Monday, May 17, 2010

IT’S TIME TO DROP POSITIONING STATEMENTS

“The best radio station”, "Bluegrass to 50's & 60's Rock n' Roll to 70's Golden Country and even some all time favorites through today." These are actual positioning statements that I’ve heard. Really, I’m not kidding. Do you really need a position statement anymore? Have they become too radioish, too cliché, too crutch? I think so.

Don’t confuse the station name and the positioning statement. The name is great. Calling yourself “The Wolf”, “Today’s Country 95.7”, “Power 106”, “New Country 93” are fine. It’s when you get into telling the listener your station is “more fun and the best country from yesterday and today” that it gets to be clutter and cliché.

When jocks say the positioning statement every time they crack the mic, it slows down the momentum and it’s just that much more time before the jock gets to the content. Plus, most jocks say the position statement so much, they don’t “sell it”, they are just “saying it.” How can the listener be excited for the station, when the jock doesn’t sound like he/she are?

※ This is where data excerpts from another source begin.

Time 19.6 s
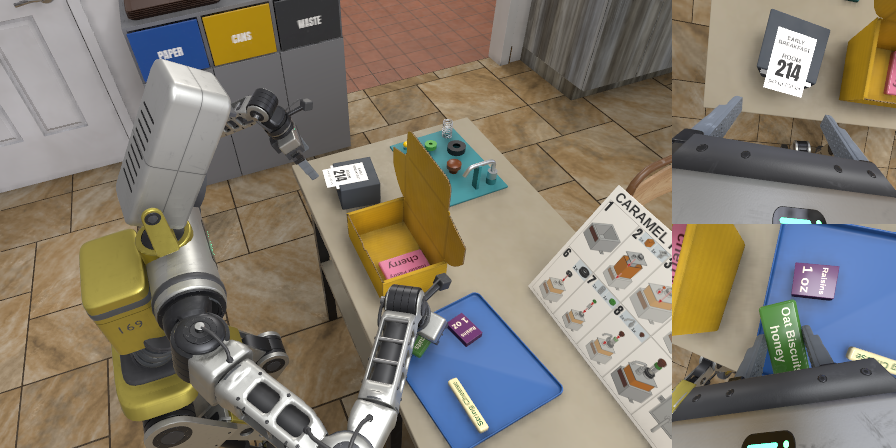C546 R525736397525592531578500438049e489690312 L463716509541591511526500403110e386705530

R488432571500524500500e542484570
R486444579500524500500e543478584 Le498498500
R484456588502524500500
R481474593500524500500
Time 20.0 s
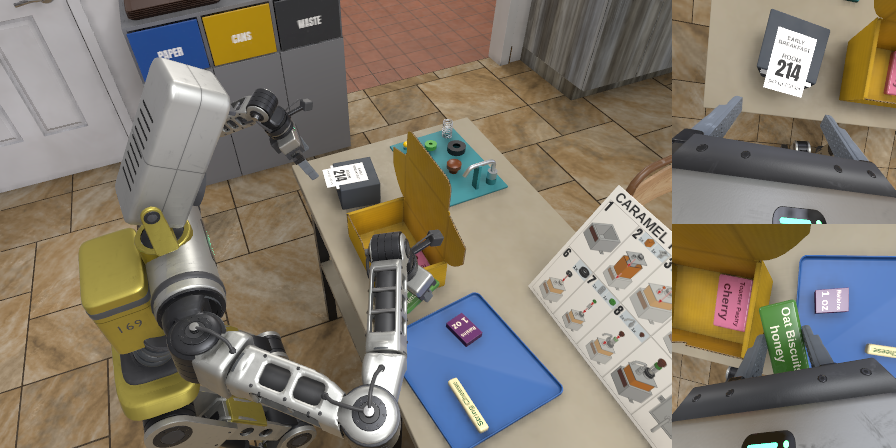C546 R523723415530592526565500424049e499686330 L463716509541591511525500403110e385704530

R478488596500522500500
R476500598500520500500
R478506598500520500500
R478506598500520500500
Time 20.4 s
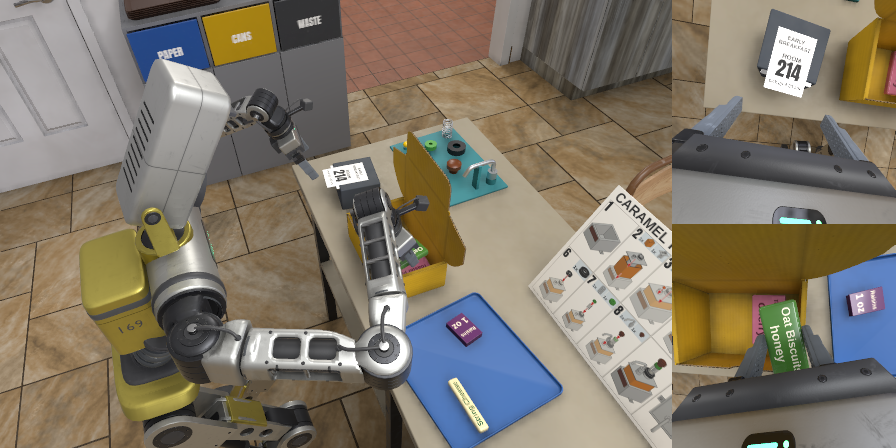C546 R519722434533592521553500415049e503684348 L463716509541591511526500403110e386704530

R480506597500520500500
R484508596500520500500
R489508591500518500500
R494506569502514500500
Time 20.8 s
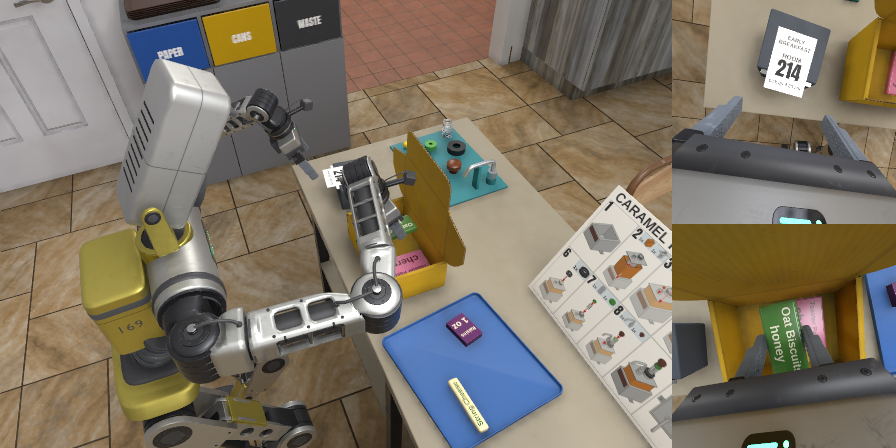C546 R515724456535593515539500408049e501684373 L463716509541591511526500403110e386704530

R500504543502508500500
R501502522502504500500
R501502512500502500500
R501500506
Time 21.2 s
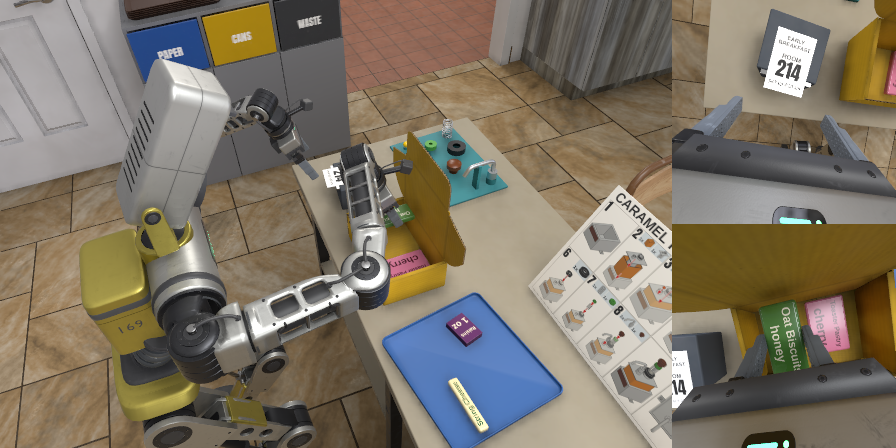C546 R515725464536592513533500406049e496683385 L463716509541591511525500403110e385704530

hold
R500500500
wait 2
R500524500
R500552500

AC stations are the worst. It never made sense to me on a format that is all about “less talk and more music” to have the jocks open up each break with “Today’s Soft Rock Favorites with more music and less talk” (another real position statement I’ve heard on the air). You say less talk, yet you just said a complete sentence of nothing but “blah, blah, blah.” At least that’s what the listener heard. Don’t believe me? Ask any listener to repeat verbatim your positioning statement. I bet they can’t do it…and would probably be embarrassed to do it in front of their friends because it’s just not a natural thing to say.

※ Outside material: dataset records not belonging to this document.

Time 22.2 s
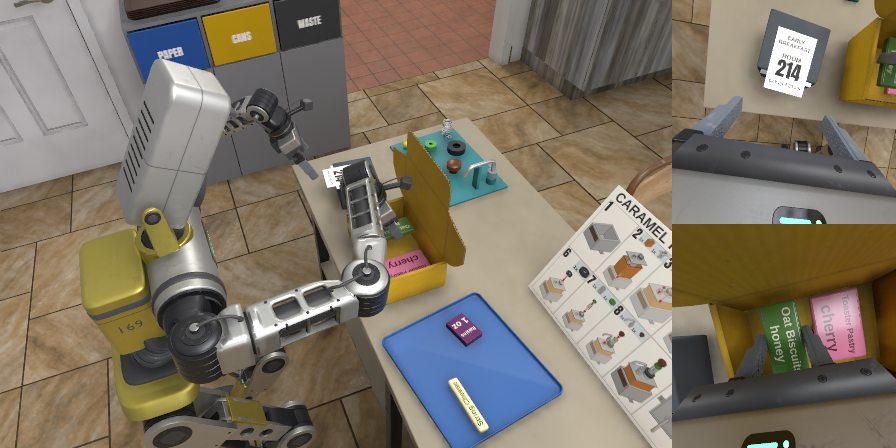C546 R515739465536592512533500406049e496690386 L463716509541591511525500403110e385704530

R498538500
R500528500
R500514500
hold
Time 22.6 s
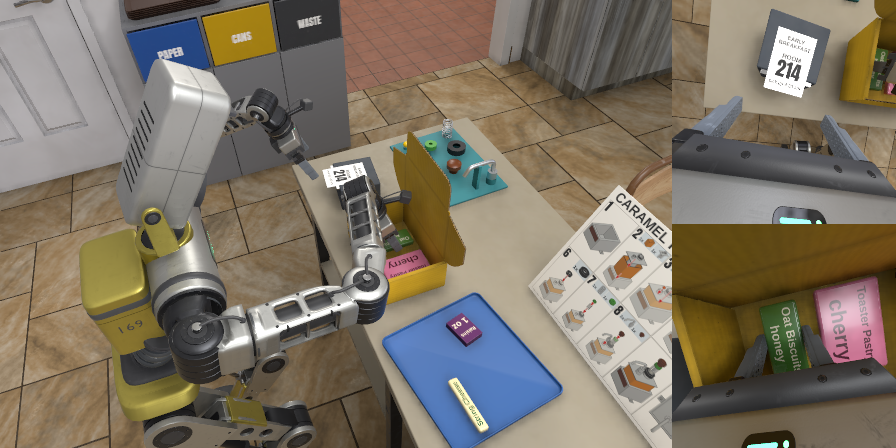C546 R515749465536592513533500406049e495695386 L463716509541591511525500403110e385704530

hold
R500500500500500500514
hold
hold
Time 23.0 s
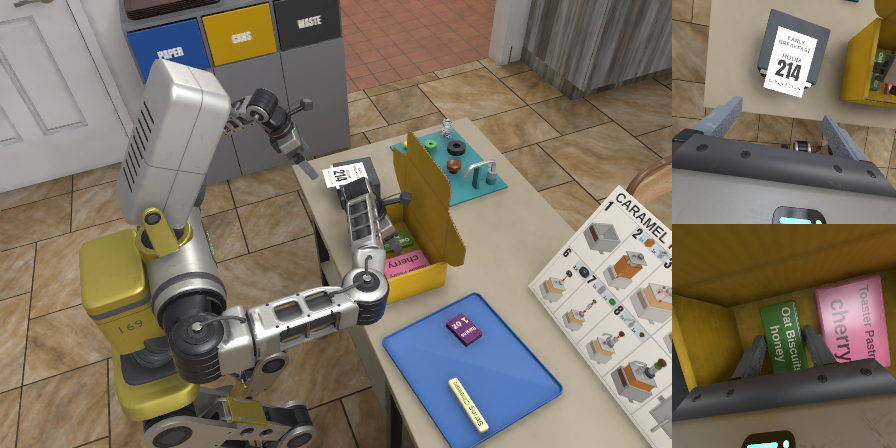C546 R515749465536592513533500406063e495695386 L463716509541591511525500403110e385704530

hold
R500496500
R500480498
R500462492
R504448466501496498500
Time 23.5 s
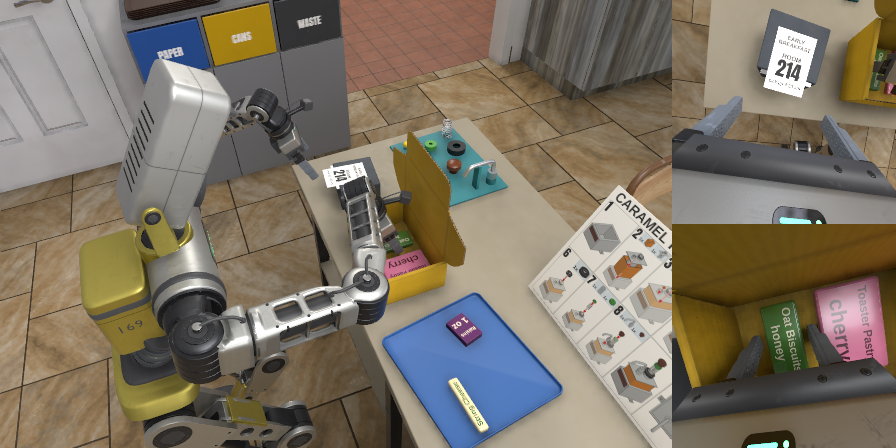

Talent Coach Tommy Kramer taught me something that instantly changed the sound of my station for the better. Have your jocks stop saying positioning statements and only have the voice guy read them in the station imaging. Your jocks can focus more on content, opening each break with something brilliant, not a positioning statement that becomes an instant tune out. Better yet, drop the positioning statement all together…yeah, I said it. Especially if you are a heritage country station. Simply saying “Country 95.5 WXYZ” is enough. Listeners know who you are and what you’re about by the music you play and the talent you have. Give them more credit than constantly thinking you need to remind them that you play “John and Jane in the morning with the best country from yesterday and today without a lot of talk all day on a no repeat workday.”